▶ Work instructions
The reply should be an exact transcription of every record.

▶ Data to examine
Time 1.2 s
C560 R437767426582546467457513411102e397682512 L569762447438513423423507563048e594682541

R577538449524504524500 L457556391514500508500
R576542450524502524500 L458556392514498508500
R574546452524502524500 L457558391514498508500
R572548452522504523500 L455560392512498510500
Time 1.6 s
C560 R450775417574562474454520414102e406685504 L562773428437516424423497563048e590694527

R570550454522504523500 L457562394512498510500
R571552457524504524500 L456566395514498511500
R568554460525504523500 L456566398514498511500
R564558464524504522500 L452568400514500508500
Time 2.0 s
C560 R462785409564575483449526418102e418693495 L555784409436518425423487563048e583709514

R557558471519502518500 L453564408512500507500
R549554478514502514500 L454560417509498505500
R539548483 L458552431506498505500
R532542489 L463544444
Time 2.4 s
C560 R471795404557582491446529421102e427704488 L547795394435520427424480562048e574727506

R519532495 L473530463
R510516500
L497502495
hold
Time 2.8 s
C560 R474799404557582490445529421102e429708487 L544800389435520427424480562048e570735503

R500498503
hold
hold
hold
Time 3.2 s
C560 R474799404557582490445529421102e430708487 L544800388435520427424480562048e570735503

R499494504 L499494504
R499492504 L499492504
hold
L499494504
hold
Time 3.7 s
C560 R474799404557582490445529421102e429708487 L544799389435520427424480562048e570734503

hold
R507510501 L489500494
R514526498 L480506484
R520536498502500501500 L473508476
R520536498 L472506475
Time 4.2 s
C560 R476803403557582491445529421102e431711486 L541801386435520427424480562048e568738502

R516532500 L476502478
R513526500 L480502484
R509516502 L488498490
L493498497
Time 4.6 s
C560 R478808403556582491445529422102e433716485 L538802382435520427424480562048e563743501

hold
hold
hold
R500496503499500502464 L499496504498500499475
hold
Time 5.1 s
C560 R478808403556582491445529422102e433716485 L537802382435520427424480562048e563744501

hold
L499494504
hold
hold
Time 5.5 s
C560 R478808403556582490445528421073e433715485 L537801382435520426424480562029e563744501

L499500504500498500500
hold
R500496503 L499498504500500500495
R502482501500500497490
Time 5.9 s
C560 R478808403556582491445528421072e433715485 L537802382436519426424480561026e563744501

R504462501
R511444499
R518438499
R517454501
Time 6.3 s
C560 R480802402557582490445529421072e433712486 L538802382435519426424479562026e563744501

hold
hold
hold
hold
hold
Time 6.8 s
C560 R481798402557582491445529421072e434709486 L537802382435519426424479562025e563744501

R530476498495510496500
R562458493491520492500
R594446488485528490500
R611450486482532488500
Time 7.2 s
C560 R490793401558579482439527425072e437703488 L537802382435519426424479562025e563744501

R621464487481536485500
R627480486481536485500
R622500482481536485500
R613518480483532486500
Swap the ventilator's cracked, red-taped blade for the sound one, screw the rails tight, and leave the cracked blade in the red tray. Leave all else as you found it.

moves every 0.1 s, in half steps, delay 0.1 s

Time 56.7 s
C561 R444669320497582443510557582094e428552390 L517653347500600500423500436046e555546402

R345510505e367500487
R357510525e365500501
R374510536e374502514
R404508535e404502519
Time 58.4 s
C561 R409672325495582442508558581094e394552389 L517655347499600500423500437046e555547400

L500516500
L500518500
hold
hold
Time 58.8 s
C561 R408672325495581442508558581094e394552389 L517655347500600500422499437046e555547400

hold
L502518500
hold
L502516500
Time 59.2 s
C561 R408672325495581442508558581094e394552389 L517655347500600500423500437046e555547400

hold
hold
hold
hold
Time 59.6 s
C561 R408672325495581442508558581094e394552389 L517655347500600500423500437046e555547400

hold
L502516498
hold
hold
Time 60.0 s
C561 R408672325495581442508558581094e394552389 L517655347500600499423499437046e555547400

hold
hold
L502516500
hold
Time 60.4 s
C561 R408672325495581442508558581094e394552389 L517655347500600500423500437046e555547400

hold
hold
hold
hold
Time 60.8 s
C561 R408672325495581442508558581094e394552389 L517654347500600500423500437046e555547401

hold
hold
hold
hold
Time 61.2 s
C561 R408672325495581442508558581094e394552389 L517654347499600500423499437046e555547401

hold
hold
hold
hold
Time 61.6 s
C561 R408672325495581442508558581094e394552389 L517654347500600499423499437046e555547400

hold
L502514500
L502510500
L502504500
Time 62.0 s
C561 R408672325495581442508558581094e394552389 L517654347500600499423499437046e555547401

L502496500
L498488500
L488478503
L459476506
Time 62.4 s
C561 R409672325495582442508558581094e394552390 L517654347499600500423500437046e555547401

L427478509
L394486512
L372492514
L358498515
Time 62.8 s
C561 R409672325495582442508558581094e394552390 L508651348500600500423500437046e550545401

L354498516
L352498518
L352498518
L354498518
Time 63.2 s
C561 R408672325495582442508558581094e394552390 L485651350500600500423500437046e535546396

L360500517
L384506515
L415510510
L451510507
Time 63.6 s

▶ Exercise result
Time 1.2 s
C560 R437767426582546467457513411102e397682512 L569762447438513423423507563048e594682541

R577538449524504524500 L457556391514500508500
R576542450524502524500 L458556392514498508500
R574546452524502524500 L457558391514498508500
R572548452522504523500 L455560392512498510500
Time 1.6 s
C560 R450775417574562474454520414102e406685504 L562773428437516424423497563048e590694527

R570550454522504523500 L457562394512498510500
R571552457524504524500 L456566395514498511500
R568554460525504523500 L456566398514498511500
R564558464524504522500 L452568400514500508500
Time 2.0 s
C560 R462785409564575483449526418102e418693495 L555784409436518425423487563048e583709514

R557558471519502518500 L453564408512500507500
R549554478514502514500 L454560417509498505500
R539548483 L458552431506498505500
R532542489 L463544444
Time 2.4 s
C560 R471795404557582491446529421102e427704488 L547795394435520427424480562048e574727506

R519532495 L473530463
R510516500
L497502495
hold
Time 2.8 s
C560 R474799404557582490445529421102e429708487 L544800389435520427424480562048e570735503

R500498503
hold
hold
hold
Time 3.2 s
C560 R474799404557582490445529421102e430708487 L544800388435520427424480562048e570735503

R499494504 L499494504
R499492504 L499492504
hold
L499494504
hold
Time 3.7 s
C560 R474799404557582490445529421102e429708487 L544799389435520427424480562048e570734503

hold
R507510501 L489500494
R514526498 L480506484
R520536498502500501500 L473508476
R520536498 L472506475
Time 4.2 s
C560 R476803403557582491445529421102e431711486 L541801386435520427424480562048e568738502

R516532500 L476502478
R513526500 L480502484
R509516502 L488498490
L493498497
Time 4.6 s
C560 R478808403556582491445529422102e433716485 L538802382435520427424480562048e563743501

hold
hold
hold
R500496503499500502464 L499496504498500499475
hold
Time 5.1 s
C560 R478808403556582491445529422102e433716485 L537802382435520427424480562048e563744501

hold
L499494504
hold
hold
Time 5.5 s
C560 R478808403556582490445528421073e433715485 L537801382435520426424480562029e563744501

L499500504500498500500
hold
R500496503 L499498504500500500495
R502482501500500497490
Time 5.9 s
C560 R478808403556582491445528421072e433715485 L537802382436519426424480561026e563744501

R504462501
R511444499
R518438499
R517454501
Time 6.3 s
C560 R480802402557582490445529421072e433712486 L538802382435519426424479562026e563744501

hold
hold
hold
hold
hold
Time 6.8 s
C560 R481798402557582491445529421072e434709486 L537802382435519426424479562025e563744501

R530476498495510496500
R562458493491520492500
R594446488485528490500
R611450486482532488500
Time 7.2 s
C560 R490793401558579482439527425072e437703488 L537802382435519426424479562025e563744501

R621464487481536485500
R627480486481536485500
R622500482481536485500
R613518480483532486500
Swap the ventilator's cracked, red-taped blade for the sound one, screw the rails tight, and leave the cracked blade in the red tray. Leave all else as you found it.

moves every 0.1 s, in half steps, delay 0.1 s

Time 56.7 s
C561 R444669320497582443510557582094e428552390 L517653347500600500423500436046e555546402

R345510505e367500487
R357510525e365500501
R374510536e374502514
R404508535e404502519
Time 58.4 s
C561 R409672325495582442508558581094e394552389 L517655347499600500423500437046e555547400

L500516500
L500518500
hold
hold
Time 58.8 s
C561 R408672325495581442508558581094e394552389 L517655347500600500422499437046e555547400

hold
L502518500
hold
L502516500
Time 59.2 s
C561 R408672325495581442508558581094e394552389 L517655347500600500423500437046e555547400

hold
hold
hold
hold
Time 59.6 s
C561 R408672325495581442508558581094e394552389 L517655347500600500423500437046e555547400

hold
L502516498
hold
hold
Time 60.0 s
C561 R408672325495581442508558581094e394552389 L517655347500600499423499437046e555547400

hold
hold
L502516500
hold
Time 60.4 s
C561 R408672325495581442508558581094e394552389 L517655347500600500423500437046e555547400

hold
hold
hold
hold
Time 60.8 s
C561 R408672325495581442508558581094e394552389 L517654347500600500423500437046e555547401

hold
hold
hold
hold
Time 61.2 s
C561 R408672325495581442508558581094e394552389 L517654347499600500423499437046e555547401

hold
hold
hold
hold
Time 61.6 s
C561 R408672325495581442508558581094e394552389 L517654347500600499423499437046e555547400

hold
L502514500
L502510500
L502504500
Time 62.0 s
C561 R408672325495581442508558581094e394552389 L517654347500600499423499437046e555547401

L502496500
L498488500
L488478503
L459476506
Time 62.4 s
C561 R409672325495582442508558581094e394552390 L517654347499600500423500437046e555547401

L427478509
L394486512
L372492514
L358498515
Time 62.8 s
C561 R409672325495582442508558581094e394552390 L508651348500600500423500437046e550545401

L354498516
L352498518
L352498518
L354498518
Time 63.2 s
C561 R408672325495582442508558581094e394552390 L485651350500600500423500437046e535546396

L360500517
L384506515
L415510510
L451510507
Time 63.6 s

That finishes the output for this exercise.